Во время нескольких дней болезни Лоры, мистрис Монктон мало видела своего мужа, только тогда, когда он приходил к дверям осведомляться о состоянии своей питомицы, но даже в тех немногих словах, которыми они обменивались, она могла заметить в нем перемену к себе: он был холоден и удалялся от нее почти во все время ее замужества, теперь же обращение его приняло оттенок ледяной сдержанности человека, убежденного в том, что против него виноваты. Элинор поняла это и была очень огорчена, но ею овладело тяжелое, безнадежное чувство совершенного бессилия с ее стороны изменить положение дела. Она не достигла главной цели своей жизни и начинала думать, что ей назначены в удел одни обманутые надежды. Это чувство совершенно удалило ее от мужа. В полном неведении тех подозрений, которые его терзали, она, конечно, не могла сделать никакой попытки, чтобы вывести его из заблуждения. Невинность женщины и гордость мужчины составляли бездну, через которую никакая сила любви не могла заставить их перешагнуть.

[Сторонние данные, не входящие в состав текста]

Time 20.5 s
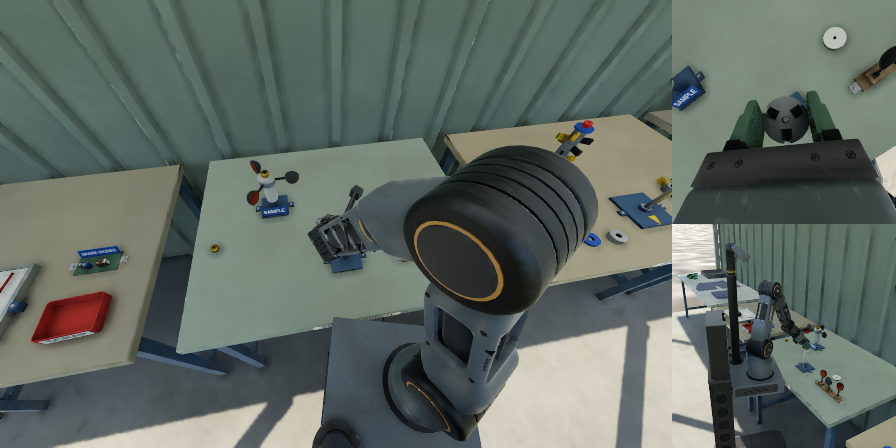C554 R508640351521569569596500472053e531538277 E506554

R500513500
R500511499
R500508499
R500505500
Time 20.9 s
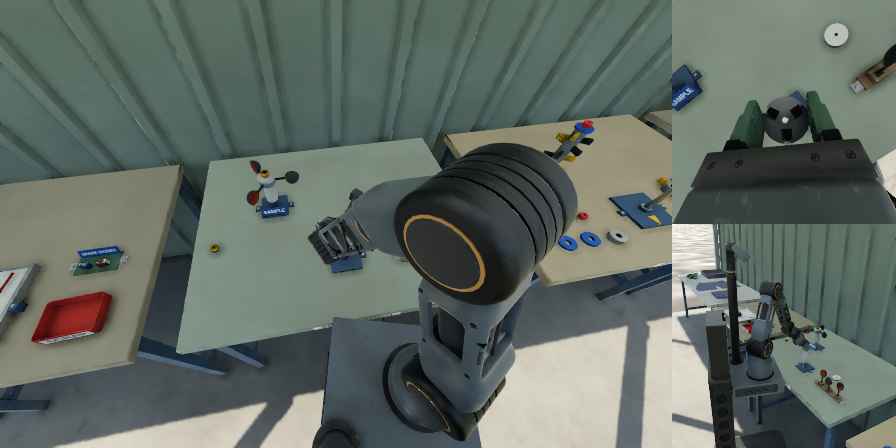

Если бы Эли-пор Монктон имела малейшее понятие о причине холодности мужа, лед его сердца растаял бы от нескольких ее слов, но она вовсе не подозревала тайного источника тех горьких потоков, которые унесли все наружные изъявления любви ее мужа, и слова эти оставались невысказанными. Джильберт Монктон, со своей стороны, считал жену если не вероломной, то по крайней мере равнодушной к нему и преклонил голову перед мрачной картиной своей судьбы.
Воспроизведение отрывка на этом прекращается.